How To Deal With The Loss Of Our Pet?

How to deal with the loss of our pet?

Dealing with the loss of our pet is an experience that all animal lovers have at one point or another in life. However, do we all experience grief and loss alike? The answer is no. Indeed, even if it seems to be a universal phenomenon, the means of managing pain present a great diversity which depends in particular on cultural and religious factors (Marquis, 2003).

Like mourning expressed for the loss of people, mourning is also expressed for pets. What, however, drives us to grieve the loss of our pet? This is so because the attachment relationship between humans and pets is reinforced by the fact that animals are considered part of the family (Field, Gavish, Orsini & Packman, 2009).

Whoever does not accept to suffer will suffer throughout his life

Thelma Duffey (2005), doctor from the University of Texas at San Antonio, assures us that the loss of our pets is generally experienced as a painful experience. To this suffering should be added the cultural taboos  associated with the experience of grieving the loss of our pet. This pain is generally not understood by a large part of the population. This therefore amplifies the distress of these grieving processes.

loss of our pet

Although  many people bond with pets,  others do not develop this attachment. So they are not able to appreciate the relationships between humans and animals. Those who don’t understand this relationship often underestimate their loss. They even make comments like “it was just a dog”, “take another one,“ are you that sad for a pet? ”Etc.
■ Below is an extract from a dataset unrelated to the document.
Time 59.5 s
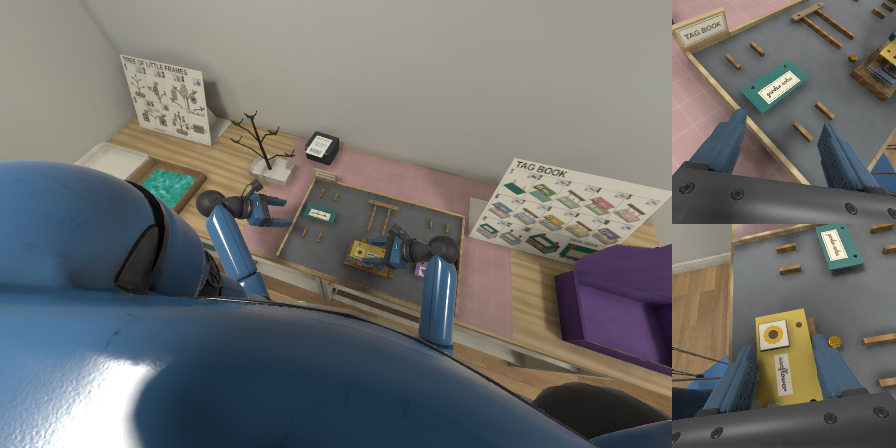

The loss of our pet can be one of the most difficult times to go through.  Even if, socially, it is not recognized as having the same emotional impact as that of a human being. According to a study by the Department of Animal Sciences at the University of Hawaii (US),  30% of masters experience pain for six months or more. For 12% of them this is a very traumatic event in their life.

How to deal with the grief of the loss of our pet?

The grieving process consists of  four phases. They are the same as we experience when a loved one dies:

  • Disclaimer:  At this point, we have yet to cope with the loss. We use denial of what happened as a defense mechanism to delay the impact. It is advisable to get rid of or put away our pet’s toys.
  • Expression of emotions  : sadness, melancholy or anger. A lot of feelings can appear. To alleviate these emotions, it would be appropriate to be indulgent in the face of tears, not to demand that we be well when we are not yet. We have to let the emotions express themselves and live them. Feel them when they appear, let them arise, do not pretend to avoid them.
  • Reconstruction:  we realize the void that our pet has left us. We become aware of the routines that we had created with him. Routines that we were not aware of before, such as walking our dog, playing in the park with him,… So it would be time to create new routines.
  • Interacting with the memory of our pet in a different way:  it is about looking forward. To recover quietly and safely. In this way, we will remember the immense love we felt for him.

Don’t cry because it’s over, smile because it’s happened

As in many situations, we each experience the same events differently. So we don’t all need the same time to recover  from the grieving process inherent in the loss of our pet.

Some opt for the adoption of another companion. Others do not take another pet … However, we should not feel bad if we have decided to have another pet. Indeed, it is not a question of “ replacing” but of embarking on a new road filled with new routines and wonderful experiences with our new pet.

 

The child and his pet
Our thoughts Our thoughts

The child and his animal are able to create a bond that nothing and no one can ever break. Let’s think about this together.